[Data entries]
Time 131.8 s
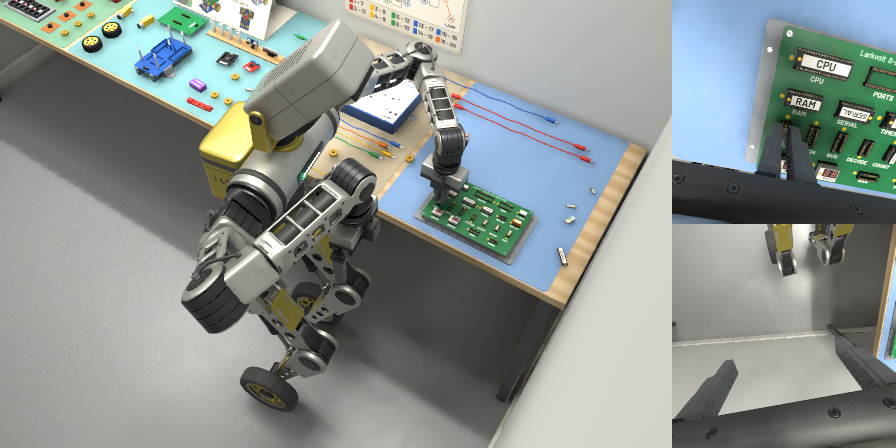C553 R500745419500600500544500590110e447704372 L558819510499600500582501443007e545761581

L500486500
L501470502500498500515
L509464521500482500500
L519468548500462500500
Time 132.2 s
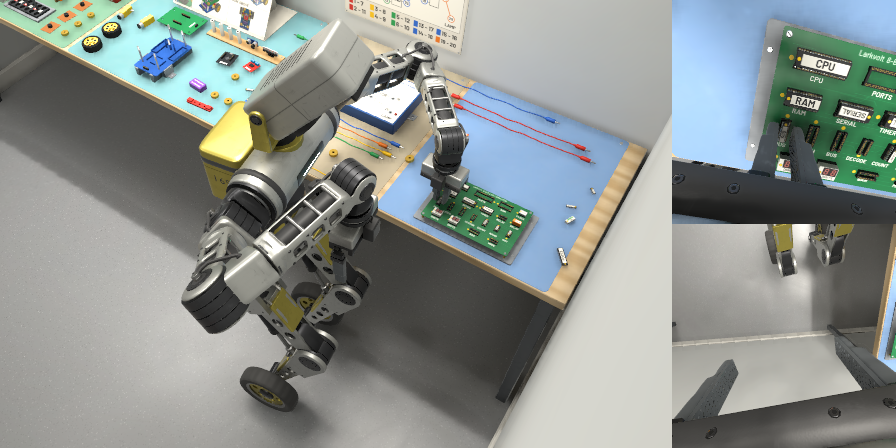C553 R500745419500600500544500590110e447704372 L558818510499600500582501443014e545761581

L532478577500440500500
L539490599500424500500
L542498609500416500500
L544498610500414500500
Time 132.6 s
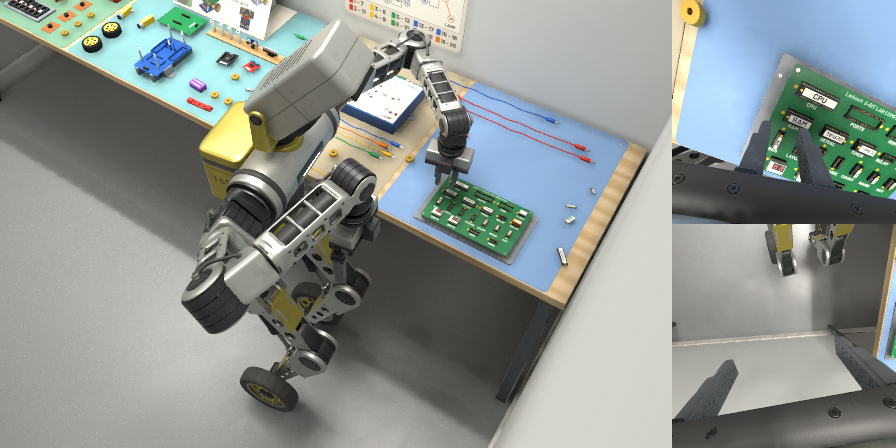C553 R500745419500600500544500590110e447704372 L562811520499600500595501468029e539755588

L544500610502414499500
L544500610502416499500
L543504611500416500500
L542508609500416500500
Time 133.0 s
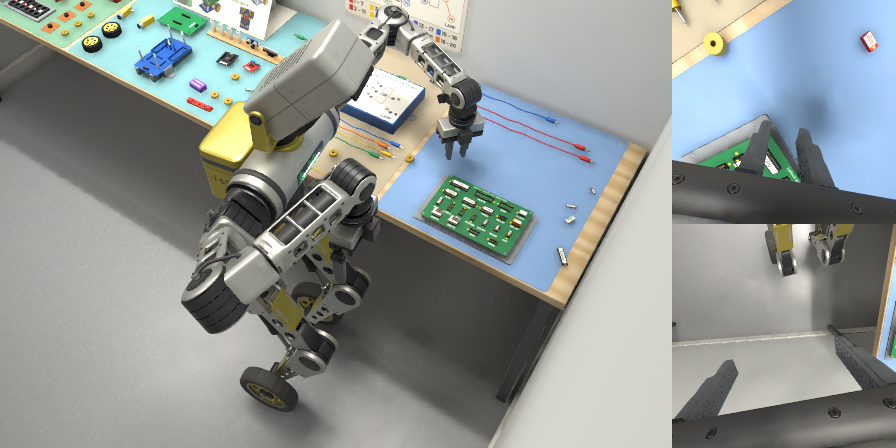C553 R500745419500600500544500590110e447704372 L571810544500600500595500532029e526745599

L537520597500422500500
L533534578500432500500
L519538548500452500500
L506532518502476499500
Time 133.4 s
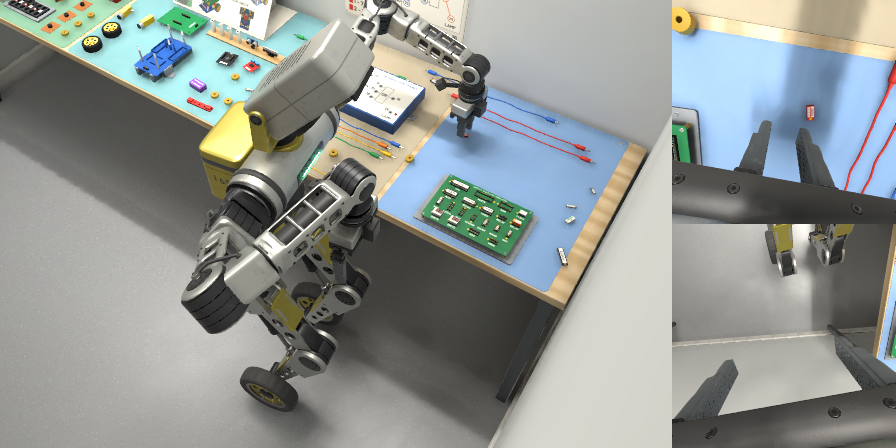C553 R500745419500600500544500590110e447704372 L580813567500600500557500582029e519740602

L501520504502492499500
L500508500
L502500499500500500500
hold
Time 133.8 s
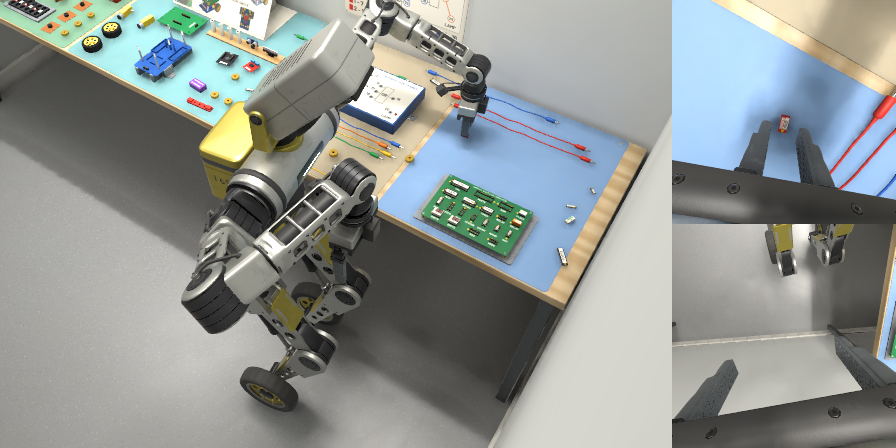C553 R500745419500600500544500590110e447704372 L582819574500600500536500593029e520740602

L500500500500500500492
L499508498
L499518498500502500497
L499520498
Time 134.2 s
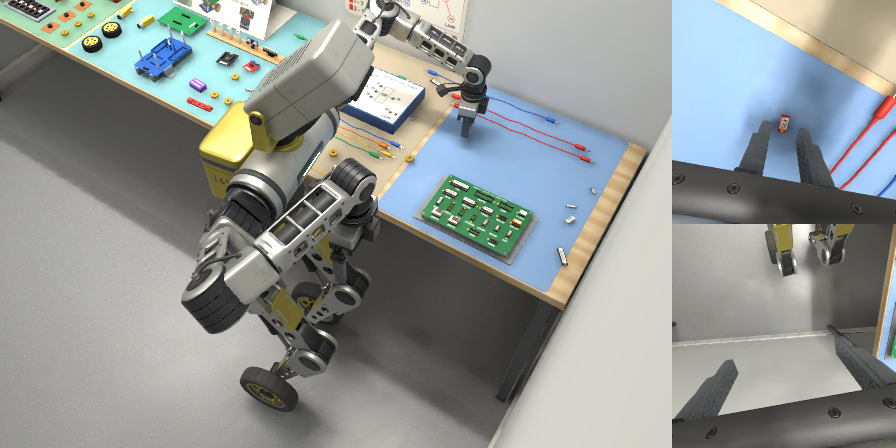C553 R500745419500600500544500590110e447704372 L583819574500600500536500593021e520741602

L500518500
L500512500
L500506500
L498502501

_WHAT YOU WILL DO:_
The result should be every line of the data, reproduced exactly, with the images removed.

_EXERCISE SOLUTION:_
Time 131.8 s
C553 R500745419500600500544500590110e447704372 L558819510499600500582501443007e545761581

L500486500
L501470502500498500515
L509464521500482500500
L519468548500462500500
Time 132.2 s
C553 R500745419500600500544500590110e447704372 L558818510499600500582501443014e545761581

L532478577500440500500
L539490599500424500500
L542498609500416500500
L544498610500414500500
Time 132.6 s
C553 R500745419500600500544500590110e447704372 L562811520499600500595501468029e539755588

L544500610502414499500
L544500610502416499500
L543504611500416500500
L542508609500416500500
Time 133.0 s
C553 R500745419500600500544500590110e447704372 L571810544500600500595500532029e526745599

L537520597500422500500
L533534578500432500500
L519538548500452500500
L506532518502476499500
Time 133.4 s
C553 R500745419500600500544500590110e447704372 L580813567500600500557500582029e519740602

L501520504502492499500
L500508500
L502500499500500500500
hold
Time 133.8 s
C553 R500745419500600500544500590110e447704372 L582819574500600500536500593029e520740602

L500500500500500500492
L499508498
L499518498500502500497
L499520498
Time 134.2 s
C553 R500745419500600500544500590110e447704372 L583819574500600500536500593021e520741602

L500518500
L500512500
L500506500
L498502501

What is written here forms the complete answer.